施設の特徴

10Jun

膠原病リウマチ痛風センターは整形外科系の医師と内科系の医師が協力しながら、リウマチ性疾患の診療と研究に当たっており、世界最大級のリウマチ性疾患診療施設という専門性の高さから、全国より患者さんをお迎えして日々の診療を行なっています。リウマチ整形外科では関節リウマチの日常診療とリウマチ性疾患、変性疾患の外科的治療を中心に従事しています。

診療施設は3ヶ所あり、外来診療を女子医大病院に隣接した膠原病リウマチ痛風センター本部(新宿区河田町)と都庁に隣接した膠原病リウマチ痛風センター分室(新宿区西新宿)で行っています。月間外来患者数が10000名を超す日本最大のリウマチセンターです。寛解導入を目指した関節リウマチ患者の外来治療が 整形外科系の医師と内科系の医師の区別なく行われており、両者で寛解導入率に差はありません。整形外科系の医師と内科系の医師の連携がよくとれており、最先端の内科的診療を学ぶ機会も豊富です。

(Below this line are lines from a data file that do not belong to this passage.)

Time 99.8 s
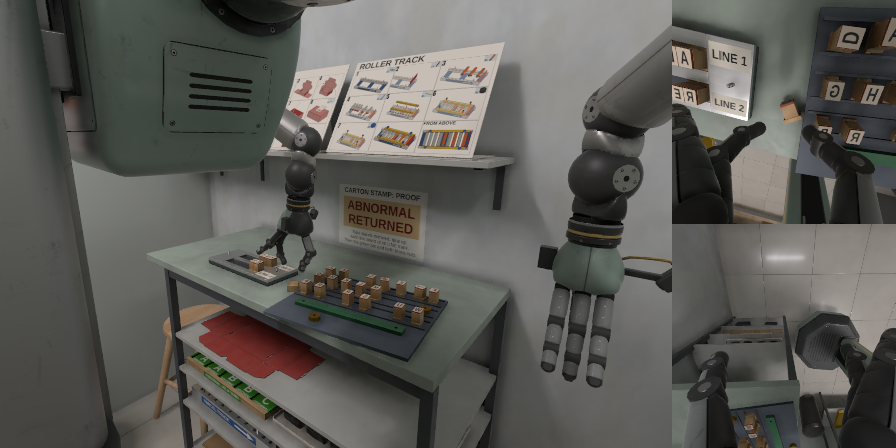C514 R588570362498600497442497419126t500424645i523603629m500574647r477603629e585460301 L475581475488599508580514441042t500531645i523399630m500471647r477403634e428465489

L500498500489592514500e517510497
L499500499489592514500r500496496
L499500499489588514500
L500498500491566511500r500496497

病棟・手術部門は東京女子医大病院リウマチ科(新宿区河田町)が担っており、年間数百例の関節外科手術を行っています。 特筆すべき点はそのほとんどが関節リウマチ患者であることで、 関節リウマチに対する手術件数では他を大きく引き離す全国1位にランクされています(日本経済新聞社調べ)。 感染ハイリスク症例に対する手術実績が豊富な施設でありながら、リウマチ患者に対する人工膝関節手術・人工股関節手術後の急性期の深部感染率は非常に低く、2007年から2014年の8年間659例で術後急性期深部感染に伴う人工関節抜去例が1例も発生しておりません。2008年後半からは特に手の外科手術に力を入れており、人工肘関節置換術、人工肩関節置換術、人工指節関節置換術などに積極的に取り組んでいます。 またリウマチ患者に対する足趾手術の件数も多く、特に最近の関節リウマチ治療の成績向上に合わせ、関節修復まで考慮した手術方法を採用しています。  手術手技の習得・熟達には多くの機会・症例に恵まれ、良質な手術を経験することが必要ですが、当医局はこういった経験を提供できる施設の一つであると自負しております。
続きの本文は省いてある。